Frølich keek op en ontmoette aan de andere kant van de tafel een goedmoedige glimlach. “Hij was een idealist in alle opzichten. Reidar heeft zich er bijvoorbeeld altijd aan geërgerd dat dingen werden weggegooid, en hij ontdekte dat bij de krant rollen papier werden weggedaan. Op de pers moesten de rollen worden verwisseld en er bleef altijd een stuk papier op de rollen achter. Eigenlijk best wel veel, want krantenpapier is maar heel dun.
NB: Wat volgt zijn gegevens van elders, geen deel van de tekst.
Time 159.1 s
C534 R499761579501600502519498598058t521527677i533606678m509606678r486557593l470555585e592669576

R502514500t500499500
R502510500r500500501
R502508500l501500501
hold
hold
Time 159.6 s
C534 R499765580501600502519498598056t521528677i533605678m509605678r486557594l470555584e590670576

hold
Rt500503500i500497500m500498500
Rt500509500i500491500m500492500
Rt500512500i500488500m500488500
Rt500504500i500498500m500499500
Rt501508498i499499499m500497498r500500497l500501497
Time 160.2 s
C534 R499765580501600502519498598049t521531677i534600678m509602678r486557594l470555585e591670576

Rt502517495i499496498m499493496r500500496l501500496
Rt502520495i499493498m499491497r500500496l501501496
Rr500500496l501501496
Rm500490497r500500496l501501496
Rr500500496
Er bleef ongeveer zo veel op de rol achter.” Met zijn vingers gaf Arvid Folke Jespersen aan hoeveel papier dat was. “Het waren restanten, prachtig materiaal dat zomaar werd weggegooid.”

Frølich knikte.

Arvid Folke Jespersen boog enthousiast naar voren. “En niemand maakte zich druk over die restanten. Reidar mocht de rollen gratis meenemen. Hij moest ze weghalen, maar de kranten waren er alleen maar blij mee. En destijds was er op veel plaatsen in de wereld gebrek aan papier.”

“Hij verkocht het papier door?”

Folke Jespersen knikte. “Het werd een hele handel. Hij verdiende geld aan afval. En daarna werd het antiek.”

“Wie kocht het papier?”

“Wie er maar gebrek aan had. Krantenconcerns in Zuid-Amerika, in de Afrikaanse staten …”
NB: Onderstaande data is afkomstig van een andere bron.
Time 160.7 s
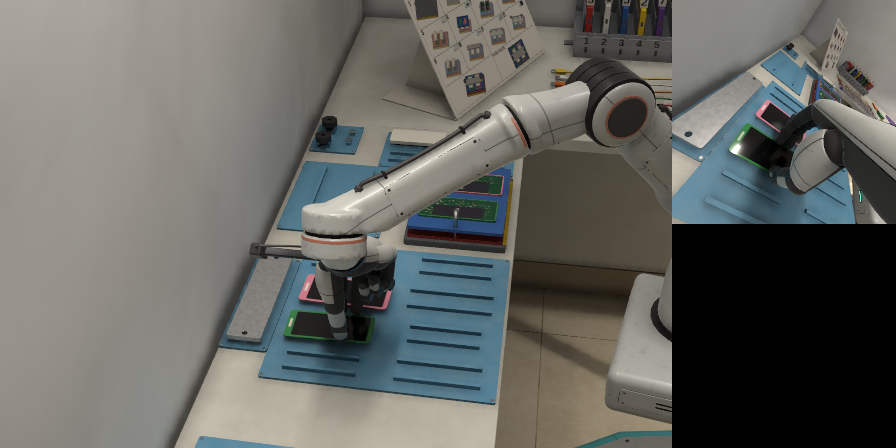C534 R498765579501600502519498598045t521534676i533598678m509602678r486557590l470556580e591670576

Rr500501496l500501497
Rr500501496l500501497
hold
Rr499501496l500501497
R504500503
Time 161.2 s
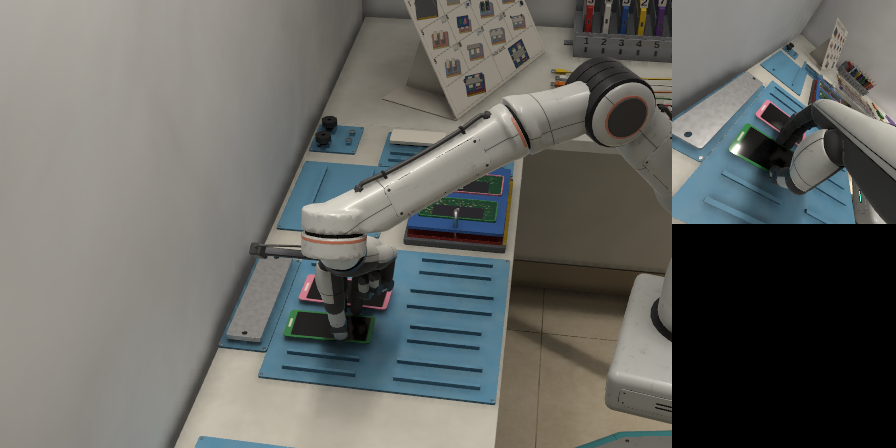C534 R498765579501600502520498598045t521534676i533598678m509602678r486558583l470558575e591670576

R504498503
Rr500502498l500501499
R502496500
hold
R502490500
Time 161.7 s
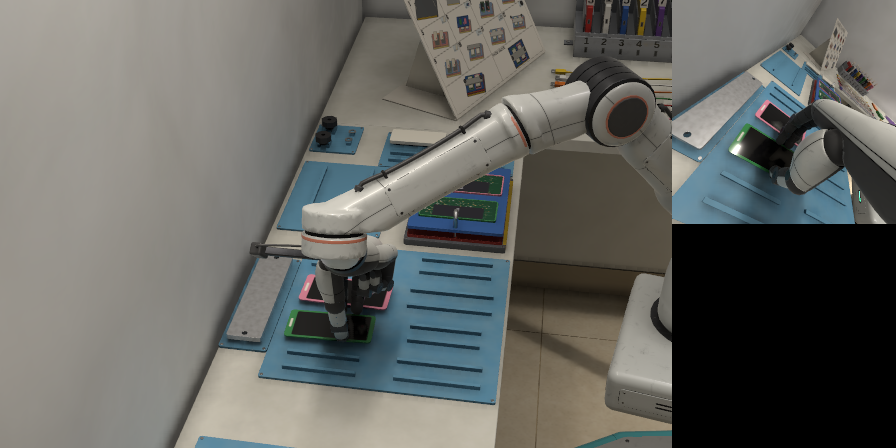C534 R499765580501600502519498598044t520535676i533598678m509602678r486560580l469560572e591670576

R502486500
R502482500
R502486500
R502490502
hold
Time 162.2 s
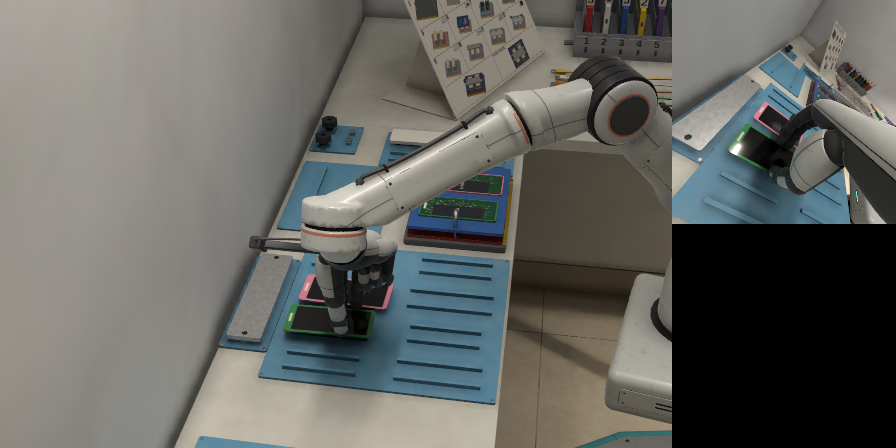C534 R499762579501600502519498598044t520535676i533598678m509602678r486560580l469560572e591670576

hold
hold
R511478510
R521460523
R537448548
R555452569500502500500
Frank Frølich knikte. “En daarna werd het antiek?”

“Ja zeker”, knikte Arvid Folke Jespersen.

“Waarom?”

“Tja …” Arvid Folke Jespersen rechtte zijn rug. “Er waren verschillende redenen. Maar de belangrijkste waren economische. De papierrollen moesten opnieuw gemonteerd worden, dus moesten alle resten op een nieuwe rol worden overgezet zodat het papier weer in de krantenproductie kon worden gebruikt. Zolang Reidar niets voor het papier hoefde te betalen, haalde hij de productie- en transportkosten eruit, maar op een dag was het afgelopen met het gratis papier. En verder was er natuurlijk nog de conjunctuur, dit gebeurde allemaal voordat de regenwouden op grote schaal werden gekapt. Tegenwoordig worden eucalyptusbomen uit het oerwoud en goedkoop Russisch hout voor de papierproductie gebruikt … in elk geval, er kwam een eind aan.”

“Maar waarom juist antiek?”

Arvid Folke Jespersen hield zijn hoofd scheef.
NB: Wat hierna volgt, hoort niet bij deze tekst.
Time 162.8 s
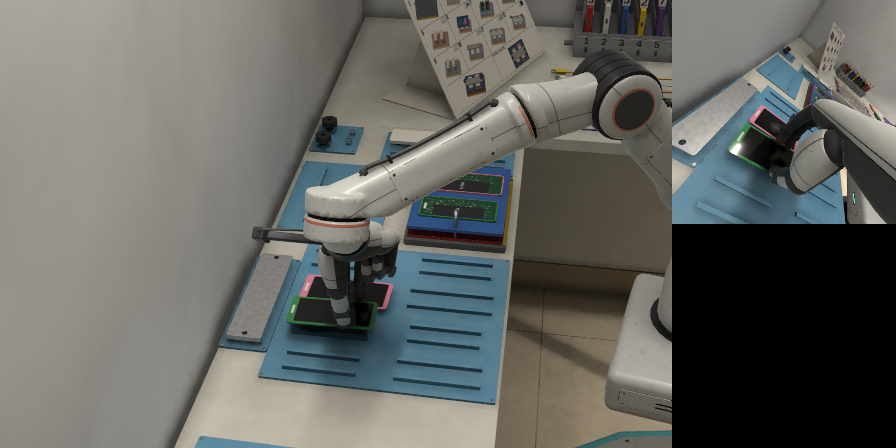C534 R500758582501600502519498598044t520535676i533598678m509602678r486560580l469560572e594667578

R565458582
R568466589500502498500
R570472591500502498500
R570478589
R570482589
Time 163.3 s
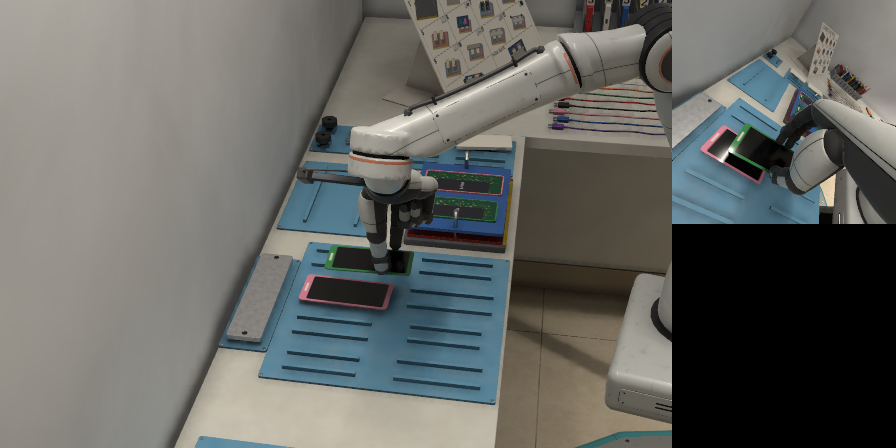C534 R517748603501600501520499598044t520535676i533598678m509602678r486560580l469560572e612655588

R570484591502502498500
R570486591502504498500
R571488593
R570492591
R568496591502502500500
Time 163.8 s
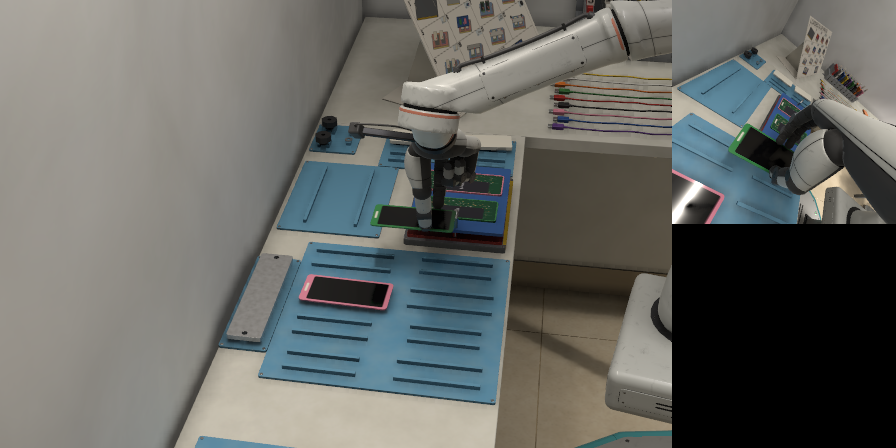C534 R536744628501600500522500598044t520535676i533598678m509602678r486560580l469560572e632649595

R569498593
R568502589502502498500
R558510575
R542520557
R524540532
“Waarom niet iets anders?” vroeg Frølich. “Waarom antiek?”

Arvid Folke Jespersen maakte een verontschuldigend gebaar. “Zeg het maar”, zei hij glimlachend.

Frølich keek hem zwijgend aan. Arvid Folke Jespersen nipte van zijn port en achter zijn glas glimlachte hij. “Ik denk dat het vooral te maken heeft met Reidars voorliefde voor dingen, mooie dingen”, zei hij. “En dan had je nog Margrethe, Karstens moeder, die al jaren dood is. Zij was een snob van het zuiverste water. Ze hield ervan om mooie, kostbare spullen te verzamelen. Bovendien was Reidar van plan om geld te maken uit afval, dat wil zeggen, uit spullen die andere mensen weggooien; Reidar was z’n tijd ver vooruit, nu is er sprake van recirculatie en hergebruik of hoe het allemaal ook wordt genoemd. Maar u hebt gelijk, het moet ooit begonnen zijn. Ik herinner het me niet. Reidar hield zich opeens bezig met het opkopen en verkopen van curiosa, en toen dat goed bleek te lopen zijn we er alle drie in gestapt. Maar hoe het eigenlijk is begonnen? Ik weet het niet meer, ik weet het gewoon niet meer.”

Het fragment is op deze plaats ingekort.